Significativas são as duas metáforas de valor simbólico que se encontram na última
estrofe: calhas de roda e comboio de corda. A primeira aponta para a função lúdica da
poesia e a segunda remete simbolicamente para o destino, para as fatalidades da vida (a roda
da vida).
Por meio do título, o sujeito poético quis expor a teoria da criação poética, de valor
universal, por se poder aplicar a todo o verdadeiro poeta.
Análise do poema “Isto”
O tema deste poema, tal como o anterior, é o da teoria da criação literária, da criação
poética. Parece até uma resposta a críticas nascidas de interpretações de Autopsicografia.
Na primeira estrofe (1ª parte), o poeta diz que o seu fingimento não é propriamente
mentira, mas uma síntese da sensação e da imaginação. O poeta não usa o coração porque
lhe basta a imaginação que concentra o sensível e o inteligível.
Em Autopsicografia o poeta fala na 3ª pessoa, dando a entender que a teoria
exposta tem aplicação universal. Aqui fala na 1ª pessoa e não há nenhuma frase de aplicação
universal.
Na segunda parte do texto (2ª estrofe), temos a confirmação do conteúdo da primeira,
baseada na experiência vivida do poeta. Aquilo que considera como a coisa mais linda são os
dados da imaginação. É de realçar a expressividade da comparação (“como um terraço”) a
simbolizar as aparências que escondem a realidade mais bela. Mas o “terraço” não é separado
da beleza que esconde, por isso parece sugerir-se que, no poeta, a inteligência/ imaginação
são um único acto de síntese que abarca simultaneamente as esperanças e os fracassos da
sua vida (o “terraço” – as aparências) e as belas realidades poéticas.
Enquanto em Autopsicografia o poeta distinguia dois momentos (o da sensação e o
da imaginação), aqui tudo se processa num só momento: as realidades (belas) subjacentes ao
“terraço” (aparências) são vistas por ele, poeta Pessoa, automática e simultaneamente.
Torna-se evidente aqui a doutrina platónica da reminiscência: olhar para as aparências
(as coisas deste mundo) e ver logo as realidades puras de um mundo mais elevado.
Na terceira parte (3ª estrofe), em jeito de conclusão, o sujeito poético afirma que
escreve “em meio do que não está ao pé”. O que está ao pé são as sensações, é o mundo das
aparências; “o que não está ao pé” é o mundo da inteligência, o mundo das realidades puras,
da imaginação que transforma, que eleva as sensações ao nível da literatura, ao nível da
poesia. Só quando o poeta está “livre do seu enleio” e “sério do que não é” é que pode dar-se o
milagre da poesia, porque liberto não usa o coração. Este penúltimo verso (sério do que não é)

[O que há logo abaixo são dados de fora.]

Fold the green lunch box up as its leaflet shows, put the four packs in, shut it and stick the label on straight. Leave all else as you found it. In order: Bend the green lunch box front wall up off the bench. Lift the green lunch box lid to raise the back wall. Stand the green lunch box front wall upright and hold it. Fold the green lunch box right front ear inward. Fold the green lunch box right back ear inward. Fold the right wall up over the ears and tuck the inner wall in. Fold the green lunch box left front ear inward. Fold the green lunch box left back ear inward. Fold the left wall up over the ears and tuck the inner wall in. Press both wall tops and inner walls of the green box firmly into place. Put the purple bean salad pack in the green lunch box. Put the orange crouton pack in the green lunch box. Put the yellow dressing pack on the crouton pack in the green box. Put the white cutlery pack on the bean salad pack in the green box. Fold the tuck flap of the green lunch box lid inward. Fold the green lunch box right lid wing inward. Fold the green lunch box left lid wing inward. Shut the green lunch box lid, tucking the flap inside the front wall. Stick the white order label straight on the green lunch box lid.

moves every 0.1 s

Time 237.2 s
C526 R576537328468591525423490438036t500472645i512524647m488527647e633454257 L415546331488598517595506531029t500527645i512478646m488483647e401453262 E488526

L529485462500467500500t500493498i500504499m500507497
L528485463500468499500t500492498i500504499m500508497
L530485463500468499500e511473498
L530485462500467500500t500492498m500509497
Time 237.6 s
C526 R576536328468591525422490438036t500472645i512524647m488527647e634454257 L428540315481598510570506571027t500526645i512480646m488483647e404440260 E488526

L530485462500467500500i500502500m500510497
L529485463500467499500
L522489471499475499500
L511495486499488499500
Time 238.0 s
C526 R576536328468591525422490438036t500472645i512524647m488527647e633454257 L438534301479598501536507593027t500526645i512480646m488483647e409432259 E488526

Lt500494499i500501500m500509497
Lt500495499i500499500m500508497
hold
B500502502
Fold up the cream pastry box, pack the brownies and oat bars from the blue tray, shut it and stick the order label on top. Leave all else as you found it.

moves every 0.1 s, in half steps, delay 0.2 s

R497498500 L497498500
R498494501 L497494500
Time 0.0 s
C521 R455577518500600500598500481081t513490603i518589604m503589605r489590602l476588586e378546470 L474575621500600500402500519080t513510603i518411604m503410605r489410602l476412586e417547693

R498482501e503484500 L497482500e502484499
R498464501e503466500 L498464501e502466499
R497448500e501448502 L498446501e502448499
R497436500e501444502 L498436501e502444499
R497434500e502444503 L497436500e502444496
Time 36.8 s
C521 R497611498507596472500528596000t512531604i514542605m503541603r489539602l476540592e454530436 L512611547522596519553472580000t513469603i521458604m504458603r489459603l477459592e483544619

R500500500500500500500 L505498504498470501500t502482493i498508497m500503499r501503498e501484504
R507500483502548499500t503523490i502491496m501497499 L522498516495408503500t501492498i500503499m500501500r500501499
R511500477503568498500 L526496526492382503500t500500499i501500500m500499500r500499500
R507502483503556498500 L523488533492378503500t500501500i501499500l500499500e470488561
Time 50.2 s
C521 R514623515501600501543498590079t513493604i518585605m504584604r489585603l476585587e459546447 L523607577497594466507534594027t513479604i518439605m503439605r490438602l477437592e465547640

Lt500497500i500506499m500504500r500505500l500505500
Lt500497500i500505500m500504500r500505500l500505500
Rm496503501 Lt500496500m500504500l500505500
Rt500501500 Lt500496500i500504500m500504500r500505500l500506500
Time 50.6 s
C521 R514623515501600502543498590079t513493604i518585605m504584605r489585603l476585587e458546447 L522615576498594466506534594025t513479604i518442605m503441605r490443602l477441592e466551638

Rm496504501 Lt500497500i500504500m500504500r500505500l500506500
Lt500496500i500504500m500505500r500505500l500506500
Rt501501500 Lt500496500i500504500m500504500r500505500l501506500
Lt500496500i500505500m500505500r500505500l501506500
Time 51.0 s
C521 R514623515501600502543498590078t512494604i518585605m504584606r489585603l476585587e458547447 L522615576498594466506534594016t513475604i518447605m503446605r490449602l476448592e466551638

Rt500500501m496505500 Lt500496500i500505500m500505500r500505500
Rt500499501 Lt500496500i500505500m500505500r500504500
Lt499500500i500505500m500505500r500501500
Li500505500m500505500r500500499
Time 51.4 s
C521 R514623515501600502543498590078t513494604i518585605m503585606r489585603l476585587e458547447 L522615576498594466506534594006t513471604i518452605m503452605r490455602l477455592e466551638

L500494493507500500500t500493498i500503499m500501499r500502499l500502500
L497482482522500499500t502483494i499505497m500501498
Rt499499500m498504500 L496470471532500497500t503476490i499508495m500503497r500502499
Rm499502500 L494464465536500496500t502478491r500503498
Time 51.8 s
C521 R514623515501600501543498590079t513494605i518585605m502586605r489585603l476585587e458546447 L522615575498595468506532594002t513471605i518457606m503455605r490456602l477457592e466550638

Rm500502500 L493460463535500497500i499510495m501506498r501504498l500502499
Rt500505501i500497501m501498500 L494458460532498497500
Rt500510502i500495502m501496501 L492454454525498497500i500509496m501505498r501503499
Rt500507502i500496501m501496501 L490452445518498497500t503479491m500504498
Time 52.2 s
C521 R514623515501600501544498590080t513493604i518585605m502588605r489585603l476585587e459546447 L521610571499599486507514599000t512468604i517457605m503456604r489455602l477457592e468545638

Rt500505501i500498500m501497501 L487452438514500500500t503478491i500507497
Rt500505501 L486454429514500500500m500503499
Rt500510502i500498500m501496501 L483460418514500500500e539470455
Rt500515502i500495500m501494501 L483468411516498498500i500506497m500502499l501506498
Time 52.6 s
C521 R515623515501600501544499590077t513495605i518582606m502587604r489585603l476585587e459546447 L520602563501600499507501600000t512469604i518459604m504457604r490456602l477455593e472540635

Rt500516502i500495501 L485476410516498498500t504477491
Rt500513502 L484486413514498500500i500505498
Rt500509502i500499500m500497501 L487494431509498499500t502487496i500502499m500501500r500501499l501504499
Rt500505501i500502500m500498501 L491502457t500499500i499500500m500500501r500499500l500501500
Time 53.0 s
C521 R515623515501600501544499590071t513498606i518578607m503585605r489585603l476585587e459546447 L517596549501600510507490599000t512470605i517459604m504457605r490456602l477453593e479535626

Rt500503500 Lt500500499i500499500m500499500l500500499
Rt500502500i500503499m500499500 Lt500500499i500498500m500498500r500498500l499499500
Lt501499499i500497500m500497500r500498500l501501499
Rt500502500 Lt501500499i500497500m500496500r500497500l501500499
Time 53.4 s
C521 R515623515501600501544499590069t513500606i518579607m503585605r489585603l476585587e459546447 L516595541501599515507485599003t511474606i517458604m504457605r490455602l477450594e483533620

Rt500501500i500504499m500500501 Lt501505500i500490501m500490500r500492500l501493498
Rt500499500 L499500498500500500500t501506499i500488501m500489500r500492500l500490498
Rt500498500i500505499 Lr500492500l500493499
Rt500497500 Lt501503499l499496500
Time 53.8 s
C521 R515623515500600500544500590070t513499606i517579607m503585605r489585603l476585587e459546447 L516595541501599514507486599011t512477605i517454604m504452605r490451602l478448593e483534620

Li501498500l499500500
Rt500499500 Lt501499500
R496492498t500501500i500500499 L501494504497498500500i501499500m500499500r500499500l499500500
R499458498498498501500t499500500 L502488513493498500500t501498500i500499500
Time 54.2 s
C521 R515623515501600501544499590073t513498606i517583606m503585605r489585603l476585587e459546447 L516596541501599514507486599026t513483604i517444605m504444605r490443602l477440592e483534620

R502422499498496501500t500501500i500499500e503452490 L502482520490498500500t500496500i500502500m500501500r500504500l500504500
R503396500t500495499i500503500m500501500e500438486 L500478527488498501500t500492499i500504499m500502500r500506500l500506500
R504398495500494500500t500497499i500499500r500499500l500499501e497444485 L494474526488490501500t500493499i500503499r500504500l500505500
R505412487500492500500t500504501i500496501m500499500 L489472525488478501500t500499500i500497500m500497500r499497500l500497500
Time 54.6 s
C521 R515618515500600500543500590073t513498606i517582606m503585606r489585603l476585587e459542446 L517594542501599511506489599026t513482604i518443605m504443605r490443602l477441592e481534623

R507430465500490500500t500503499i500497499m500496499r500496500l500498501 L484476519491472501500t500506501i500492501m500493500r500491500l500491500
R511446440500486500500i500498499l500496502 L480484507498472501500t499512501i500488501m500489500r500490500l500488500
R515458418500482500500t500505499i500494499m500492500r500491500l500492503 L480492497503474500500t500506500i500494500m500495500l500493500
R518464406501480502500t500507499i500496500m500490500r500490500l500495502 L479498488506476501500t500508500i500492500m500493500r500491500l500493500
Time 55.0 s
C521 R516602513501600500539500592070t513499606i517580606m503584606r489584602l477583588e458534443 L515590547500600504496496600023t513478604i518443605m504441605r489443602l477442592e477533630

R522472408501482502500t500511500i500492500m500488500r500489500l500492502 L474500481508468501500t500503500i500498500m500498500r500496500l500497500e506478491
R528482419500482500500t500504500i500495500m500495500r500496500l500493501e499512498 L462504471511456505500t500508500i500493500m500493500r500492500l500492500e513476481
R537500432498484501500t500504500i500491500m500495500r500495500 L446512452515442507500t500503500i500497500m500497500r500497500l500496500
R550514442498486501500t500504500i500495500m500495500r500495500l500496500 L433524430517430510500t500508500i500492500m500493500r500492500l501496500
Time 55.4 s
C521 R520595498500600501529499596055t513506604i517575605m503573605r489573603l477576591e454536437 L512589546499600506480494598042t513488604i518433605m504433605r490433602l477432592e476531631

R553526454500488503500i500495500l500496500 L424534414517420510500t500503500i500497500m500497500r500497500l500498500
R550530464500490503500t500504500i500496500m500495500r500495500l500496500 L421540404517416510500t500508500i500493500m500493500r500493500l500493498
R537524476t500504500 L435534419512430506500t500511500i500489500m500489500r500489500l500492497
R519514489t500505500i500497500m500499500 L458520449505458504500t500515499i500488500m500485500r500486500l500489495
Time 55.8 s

reitera a ideia do anterior.
O poeta fecha o poema com uma interrogação retórica e uma exclamação de sentido
irónico – depreciativo (“Sentir?”) que funciona como resposta ao “Dizem que finjo e minto” do
princípio do poema. O poeta não sente, deixa isso para os que lêem, para quem não é poeta e
brinca com o sensível, porque para ele tudo se passa no mundo das essências, da inteligência
– imaginação.
Apesar do vocabulário utilizado ser simples e estar dentro da norma, há divergências
de interpretação em passos do poema, uma vez que certas palavras de sentidos denotativos
vulgaríssimos, se carregam, no contexto, de conotações imprevistas. É o caso do fingimento do
poeta, que conota, não aquele que falta à verdade, mas o seu trabalho mental. Quando diz que
não usa o coração, não significa que não tem sensações, até porque ele parte delas. O que ele
quer dizer é que não é aqui que se elabora a grande poesia.